Wayne Westerberg offers Chris McCandless a place that he later regards as home, and he proves to be a close friend who never pressures McCandless to reveal more than he wants. McCandless first hitches a ride with Westerberg and intends to keep moving along, but Westerberg offers him a job and a place to live, so McCandless returns to Carthage. Westerberg’s welcoming house proves to be a sanctuary for McCandless. After living in Carthage, McCandless starts telling people he’s from South Dakota when asked. McCandless returns to work for Westerberg on several occasions over the course of his time roaming the United States. Westerberg remembers McCandless as a hard and uncomplaining worker. McCandless did the jobs no one else wanted to because they were tedious or dirty.

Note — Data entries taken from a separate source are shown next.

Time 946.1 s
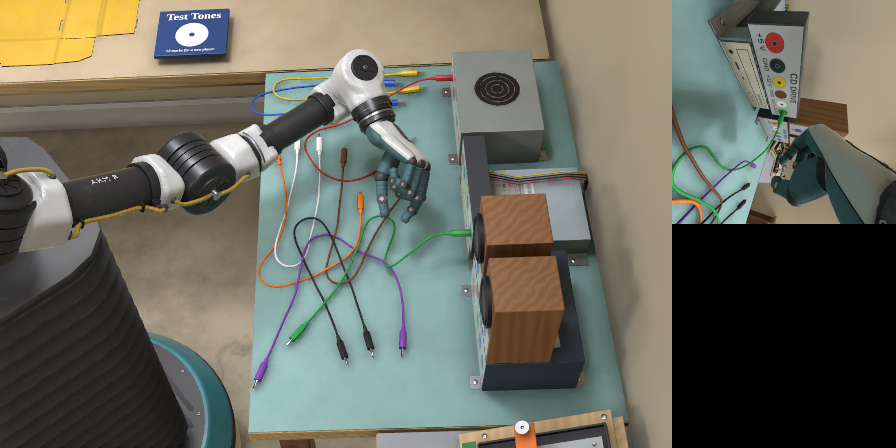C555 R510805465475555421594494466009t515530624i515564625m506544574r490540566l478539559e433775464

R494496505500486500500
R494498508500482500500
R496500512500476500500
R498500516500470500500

Throughout his travels, McCandless keeps in touch with Westerberg, and he intends to come back and work for Westerberg again after his “great Alaskan odyssey.” Westerberg believes McCandless meant to keep that promise, and he struggles with the fall harvest in 1992 because he counted on McCandless’s help.

Westerberg first hires McCandless to work on a grain elevator, but McCandless is also a “farmer, welder, businessman, machinist, ace mechanic, commodities speculator, licensed airplane pilot, computer programmer, electronics troubleshooter, [and] video-game repairman,” according to Krakauer. In 1990, Westerberg is arrested for building and selling devices which allowed people to watch satellite television without paying for it. His arrest and subsequent time serving a sentence in Sioux Falls leaves McCandless without an employer and so prompts him to move on. McCandless writes to Westerberg in jail, and he continues to correspond with him until his final postcard before entering the Alaskan wilderness.